For the first time ever, researchers have found fossils under Greenland's ice sheet that are so large and well preserved that they can be seen with the naked eye. The fossils reveal several million years of details about climate and plant life in Greenland according to the UCPH researcher behind the discovery.
Following a relocation of ice cores to the Copenhagen suburb of Rødovre in 2017, University of Copenhagen researchers found unopened boxes of ice cores dating back to 1966-the first ice cores drilled on Earth.
Analyses of the long-forgotten ice have now been completed and are presented in a new study with groundbreaking results.
Within the cores, which come from deep within the ice sheet at Camp Century, Greenland, the UCPH researchers and their Belgian and American colleagues became the first ever to find these millions of years old macrofossils. The fossils are large enough to be seen without a microscope.
"We pinched ourselves over the treasure we'd found! Because within the cores, which for the most part resemble compressed gravel, we could identify entire twigs and leaves, perfectly preserved after millions of years. We had never found anything like this, nor had anyone else," explains Professor Dorthe Dahl-Jensen of the University of Copenhagen's Niels Bohr Institute, who adds:
"Thorough DNA analyses are typically required to identify which plants and animals are in ice. But here, we could see things immediately. The ice was drilled in an amazing location where there were obviously plants and branches before ice covered Greenland."

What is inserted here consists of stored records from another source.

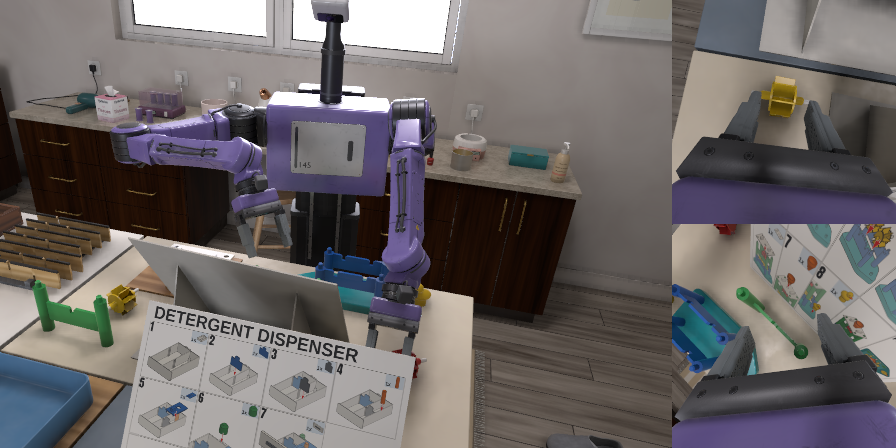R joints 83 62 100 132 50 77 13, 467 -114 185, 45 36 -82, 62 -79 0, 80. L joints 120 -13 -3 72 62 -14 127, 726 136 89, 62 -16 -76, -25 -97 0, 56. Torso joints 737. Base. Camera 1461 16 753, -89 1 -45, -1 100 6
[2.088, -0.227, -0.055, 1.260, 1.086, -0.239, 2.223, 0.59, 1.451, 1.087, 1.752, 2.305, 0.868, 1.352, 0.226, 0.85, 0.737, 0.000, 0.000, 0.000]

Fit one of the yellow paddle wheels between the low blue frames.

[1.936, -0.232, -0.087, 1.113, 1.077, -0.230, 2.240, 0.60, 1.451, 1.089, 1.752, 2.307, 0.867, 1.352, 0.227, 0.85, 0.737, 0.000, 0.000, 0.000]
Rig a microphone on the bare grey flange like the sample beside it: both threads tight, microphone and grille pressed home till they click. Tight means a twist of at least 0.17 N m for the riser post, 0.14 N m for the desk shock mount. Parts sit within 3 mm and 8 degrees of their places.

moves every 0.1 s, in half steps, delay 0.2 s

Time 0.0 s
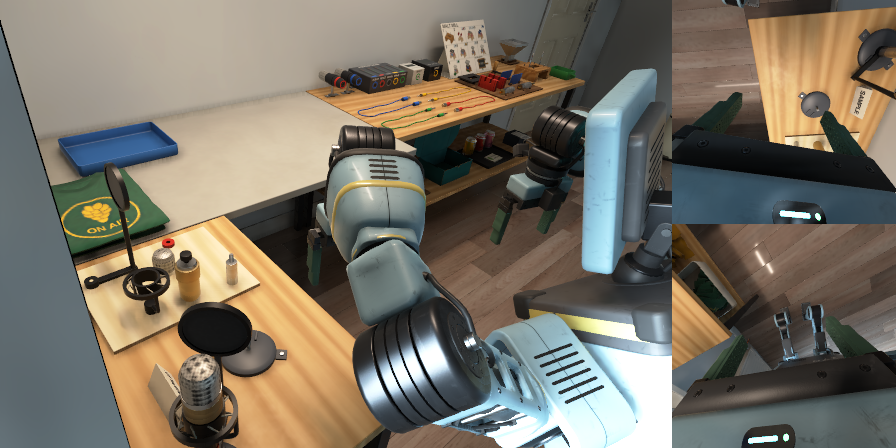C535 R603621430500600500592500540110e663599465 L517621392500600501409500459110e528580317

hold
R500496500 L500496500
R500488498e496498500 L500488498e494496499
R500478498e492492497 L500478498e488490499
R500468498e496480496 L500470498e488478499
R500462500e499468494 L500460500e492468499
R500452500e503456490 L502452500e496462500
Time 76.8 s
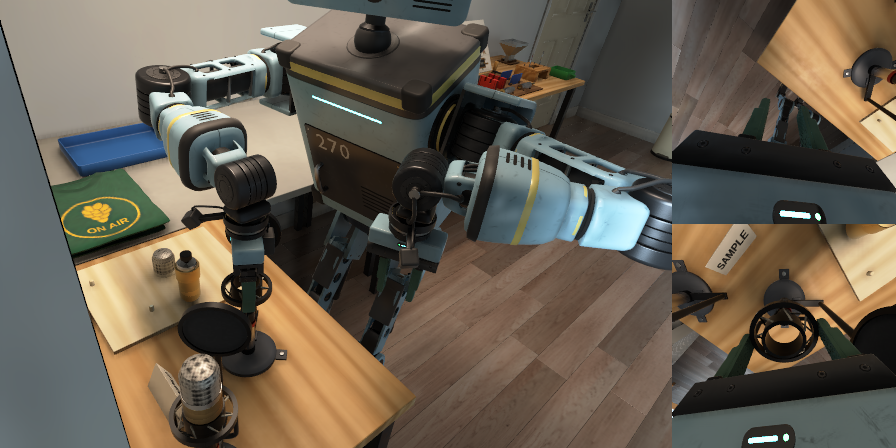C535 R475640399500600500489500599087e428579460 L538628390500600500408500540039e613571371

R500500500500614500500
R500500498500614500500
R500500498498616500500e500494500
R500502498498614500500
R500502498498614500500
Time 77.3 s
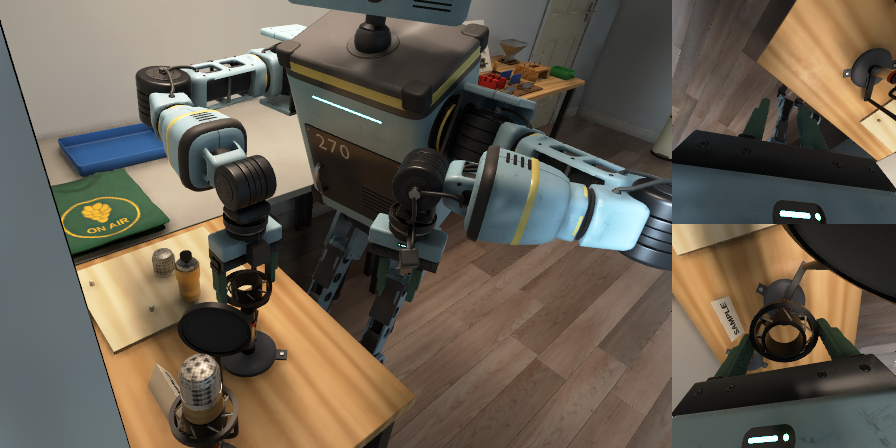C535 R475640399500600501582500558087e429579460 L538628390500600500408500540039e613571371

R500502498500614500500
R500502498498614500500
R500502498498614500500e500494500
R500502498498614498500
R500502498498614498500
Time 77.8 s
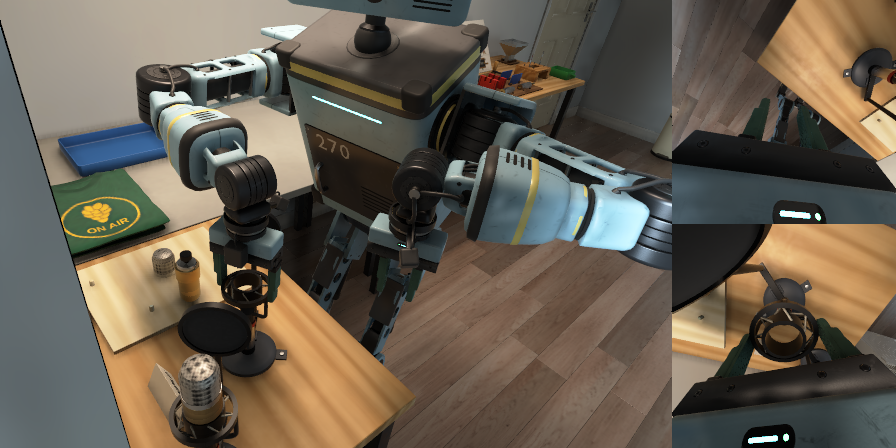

Revealing details about the past
While twigs and leaves may not sound like much, they reveal a rare and unique story about the vegetation of the Greenlandic landscape as it was millions of years ago, when Earth's climate was warmer, and Greenland wasn't covered by ice.
"Among the leaves, twigs and plant remnants we found are liverwort plants and and wooly feather moss. Our analyses show that they come from boreal forest-the conifer, birch and willow forests common to Canada and Alaska. These hardy plants and trees are tolerant of cold conditions," explains Dorthe Dahl-Jensen.
The ice cores have also provided the researchers with knowledge about climate change in Greenland dating back several million years. This knowledge is useful for helping us peer into the crystal ball and see the climate of the future.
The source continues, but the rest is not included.